2. Lift and shift approach takes your existing architecture and completes a straight migration to the cloud. The lift and shift approach is the ideal way of moving workloads from on-premises to the cloud when time is critical and ambiguity is high. In addition, there is less risk and shorter time to market.
3. Hybrid approach is where you blend a lift and shift with re-architecture approach.  This hybrid approach includes the benefit of being able to experiment and gain experience with cloud technologies and paradigms before moving to the cloud.

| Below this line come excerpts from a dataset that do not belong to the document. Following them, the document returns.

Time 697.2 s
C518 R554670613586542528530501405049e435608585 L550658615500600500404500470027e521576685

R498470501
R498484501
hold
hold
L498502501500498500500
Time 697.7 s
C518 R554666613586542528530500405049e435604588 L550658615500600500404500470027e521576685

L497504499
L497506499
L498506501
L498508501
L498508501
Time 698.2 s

Although there are pros and cons to each, it is imperative to agree on the migration approach your organization is taking before you move to the next step, prototyping.

Amazon EMR Prototyping

When moving to a new and unfamiliar product or service, there is always a period of learning. Usually, the best way to learn is to prototype and learn from doing, rather than researching alone, to help identify the unknowns early in the process so you can plan for them later. Make prototyping mandatory to challenge assumptions. Common assumptions when working with new products and services include the following:

1. A particular data format is the best data format for my use case.
2. A particular application is more performant than another application for processing a specific workflow.
3. A particular instance type is the most cost-effective way to run a specific workflow.
4. A particular application running on-premises should work identically on cloud.

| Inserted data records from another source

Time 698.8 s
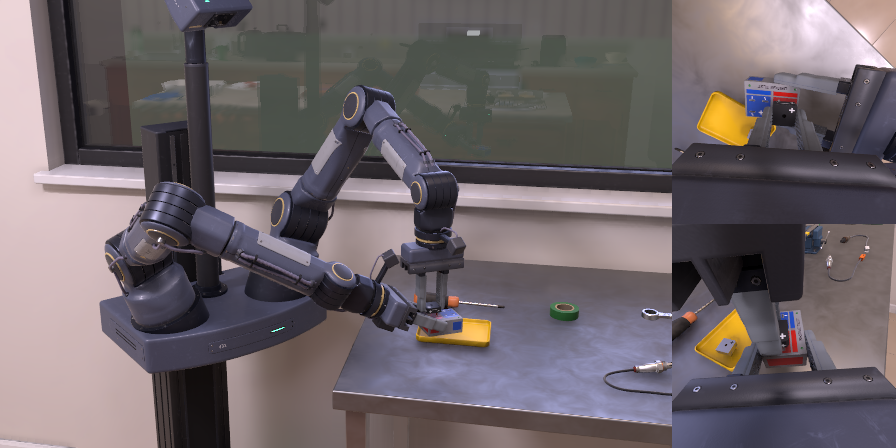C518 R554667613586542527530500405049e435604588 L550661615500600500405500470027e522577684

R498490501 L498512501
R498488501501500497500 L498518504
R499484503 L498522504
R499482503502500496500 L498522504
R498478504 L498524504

There are best practices for prototyping and a AWS partner can help you through these to ensure all assumptions are validated to a high degree of certainty.

Choosing a Team

When starting a migration to the cloud, you must carefully choose your project team to research, design, implement, and maintain the new cloud system. We recommend that your team has individuals in the following roles with the understanding that a person can play multiple roles:

1. Project Leader
2. Big data application engineer
3. Infrastructure engineer
4. Security engineer
5. Group of engineers
Getting started with your migration plan will consist of determining your migration approach, prototyping and choosing your team.  Once these critical items are identified your organization will be able to move to the next steps of the migration plan.  These include gathering requirements, cost estimation, migrating the data and ongoing support.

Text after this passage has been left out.